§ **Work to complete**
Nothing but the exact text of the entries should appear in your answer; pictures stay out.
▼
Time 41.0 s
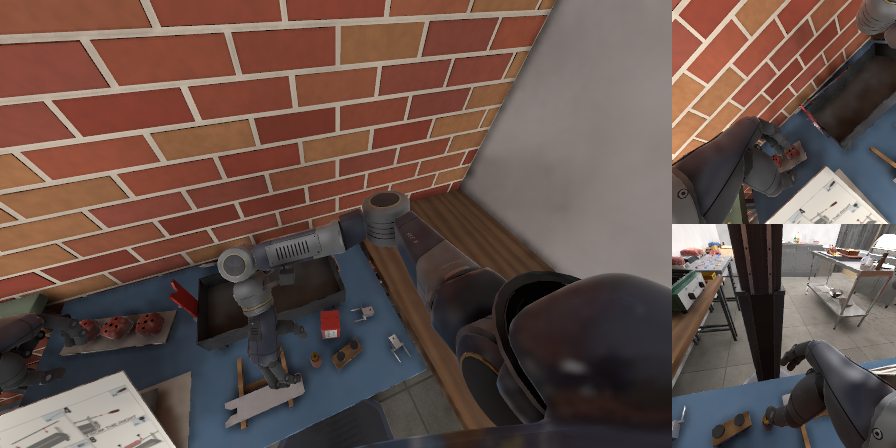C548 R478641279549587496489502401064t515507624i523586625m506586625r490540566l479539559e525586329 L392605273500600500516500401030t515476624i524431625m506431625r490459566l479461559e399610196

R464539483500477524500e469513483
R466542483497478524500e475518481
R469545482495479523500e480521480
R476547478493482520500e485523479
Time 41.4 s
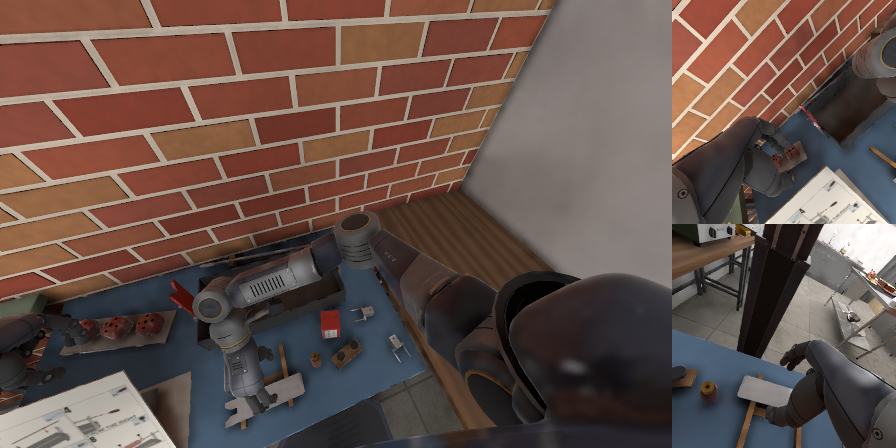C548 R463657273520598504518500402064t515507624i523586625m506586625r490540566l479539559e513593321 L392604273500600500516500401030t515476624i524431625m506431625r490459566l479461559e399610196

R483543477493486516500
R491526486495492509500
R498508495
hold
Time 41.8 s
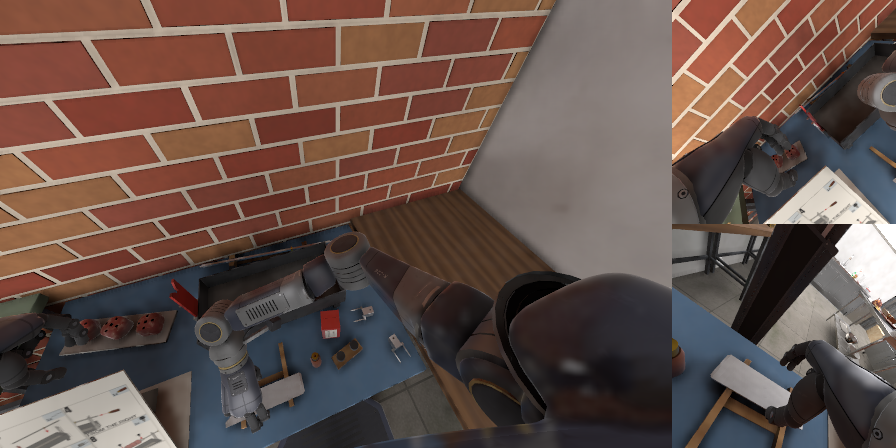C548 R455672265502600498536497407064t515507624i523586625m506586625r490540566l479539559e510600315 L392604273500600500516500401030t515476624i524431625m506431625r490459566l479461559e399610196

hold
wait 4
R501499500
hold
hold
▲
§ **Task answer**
Time 41.0 s
C548 R478641279549587496489502401064t515507624i523586625m506586625r490540566l479539559e525586329 L392605273500600500516500401030t515476624i524431625m506431625r490459566l479461559e399610196

R464539483500477524500e469513483
R466542483497478524500e475518481
R469545482495479523500e480521480
R476547478493482520500e485523479
Time 41.4 s
C548 R463657273520598504518500402064t515507624i523586625m506586625r490540566l479539559e513593321 L392604273500600500516500401030t515476624i524431625m506431625r490459566l479461559e399610196

R483543477493486516500
R491526486495492509500
R498508495
hold
Time 41.8 s
C548 R455672265502600498536497407064t515507624i523586625m506586625r490540566l479539559e510600315 L392604273500600500516500401030t515476624i524431625m506431625r490459566l479461559e399610196

hold
wait 4
R501499500
hold
hold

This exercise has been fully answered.